Italy's U.N. Ambassador Sebastiano Cardi said after a Security Council meeting that the escalating situation with North Korea should serve as a cautionary tale for not abandoning the Iran deal. "When you see the DPRK proliferation issue, which is not controlled of course because (it is) a rogue state, and then you have the kind of controlled agreement on Iran, that is the way to go." DPRK is an acronym for North Korea's official name.
Russia's top diplomat, Foreign Minister Sergey Lavrov, in his address, called the Iran deal one of the "more important factors of regional and international security" today.

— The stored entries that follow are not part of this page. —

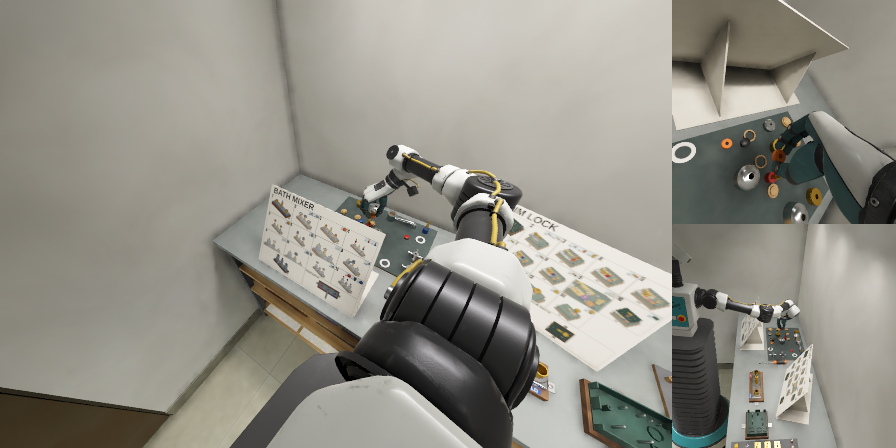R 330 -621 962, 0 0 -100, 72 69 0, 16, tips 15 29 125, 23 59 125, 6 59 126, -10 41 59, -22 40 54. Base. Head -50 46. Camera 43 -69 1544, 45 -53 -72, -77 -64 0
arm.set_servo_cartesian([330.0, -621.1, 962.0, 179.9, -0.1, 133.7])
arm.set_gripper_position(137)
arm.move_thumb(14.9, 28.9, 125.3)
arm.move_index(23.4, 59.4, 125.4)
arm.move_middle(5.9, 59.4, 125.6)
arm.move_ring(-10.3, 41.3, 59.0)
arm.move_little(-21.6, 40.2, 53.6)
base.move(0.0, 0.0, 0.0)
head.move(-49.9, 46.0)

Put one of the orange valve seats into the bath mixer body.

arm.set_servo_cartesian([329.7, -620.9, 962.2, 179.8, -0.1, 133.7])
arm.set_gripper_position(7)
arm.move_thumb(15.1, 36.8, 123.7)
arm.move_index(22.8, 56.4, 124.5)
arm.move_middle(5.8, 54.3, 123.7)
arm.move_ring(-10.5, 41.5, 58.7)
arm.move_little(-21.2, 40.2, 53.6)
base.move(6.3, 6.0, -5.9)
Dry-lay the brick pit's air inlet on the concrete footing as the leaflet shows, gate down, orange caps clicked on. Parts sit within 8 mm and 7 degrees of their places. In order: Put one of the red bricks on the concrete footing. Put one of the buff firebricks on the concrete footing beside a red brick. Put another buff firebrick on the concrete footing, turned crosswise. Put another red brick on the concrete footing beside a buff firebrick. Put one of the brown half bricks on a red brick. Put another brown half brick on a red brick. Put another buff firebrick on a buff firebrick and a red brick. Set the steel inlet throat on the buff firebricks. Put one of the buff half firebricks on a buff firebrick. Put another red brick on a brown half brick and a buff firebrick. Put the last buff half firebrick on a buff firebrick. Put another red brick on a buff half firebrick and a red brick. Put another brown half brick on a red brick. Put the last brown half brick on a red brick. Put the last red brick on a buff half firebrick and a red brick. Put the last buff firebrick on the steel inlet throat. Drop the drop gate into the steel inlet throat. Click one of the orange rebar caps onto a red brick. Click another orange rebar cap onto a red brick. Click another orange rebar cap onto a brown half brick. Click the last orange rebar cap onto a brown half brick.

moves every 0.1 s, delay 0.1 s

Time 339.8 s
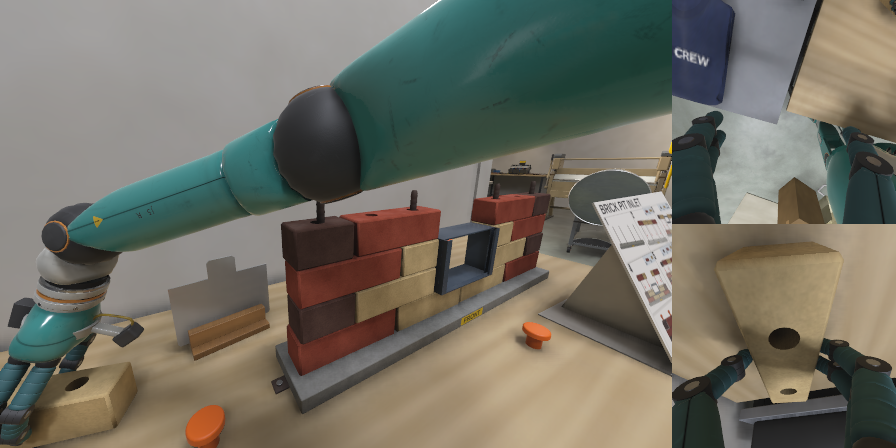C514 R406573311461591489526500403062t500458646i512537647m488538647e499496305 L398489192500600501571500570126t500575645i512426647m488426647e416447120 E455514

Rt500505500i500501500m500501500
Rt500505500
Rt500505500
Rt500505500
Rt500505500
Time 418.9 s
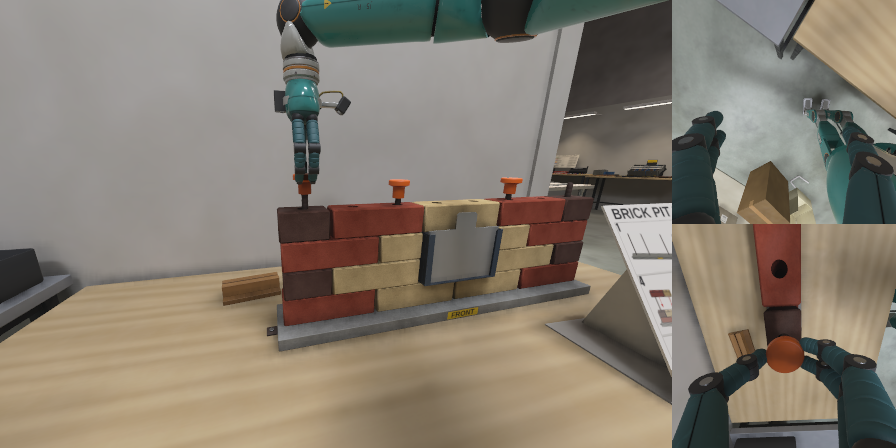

Chinese Foreign Minister Wang Yi also reiterated support. No agreement is perfect, he said, but if the accord is discarded, the entire non-proliferation system would suffer, the Xinhua news agency reported.
The chorus of international support was countered by a succession of senior Trump aides who repeated the president's objections to the pact in television interviews on Thursday.
In his speech to the General Assembly on Tuesday, Trump called the accord "nothing short of an embarrassment" and the "worst one-sided deal perhaps in American history." He said the accord not only doesn't prevent Iran from developing a nuclear weapon, it virtually assures they will be able to build one once certain limits on its atomic capabilities expire.
Iran has ruled out any renegotiation of the agreement and has said that any abandonment of the deal would lead it to immediately resume enrichment of uranium. Iran also has said it has no intention ever of acquiring nuclear weapons, but U.S. and Israel are among the countries that do not accept those assurances, citing Iran's past nuclear activities.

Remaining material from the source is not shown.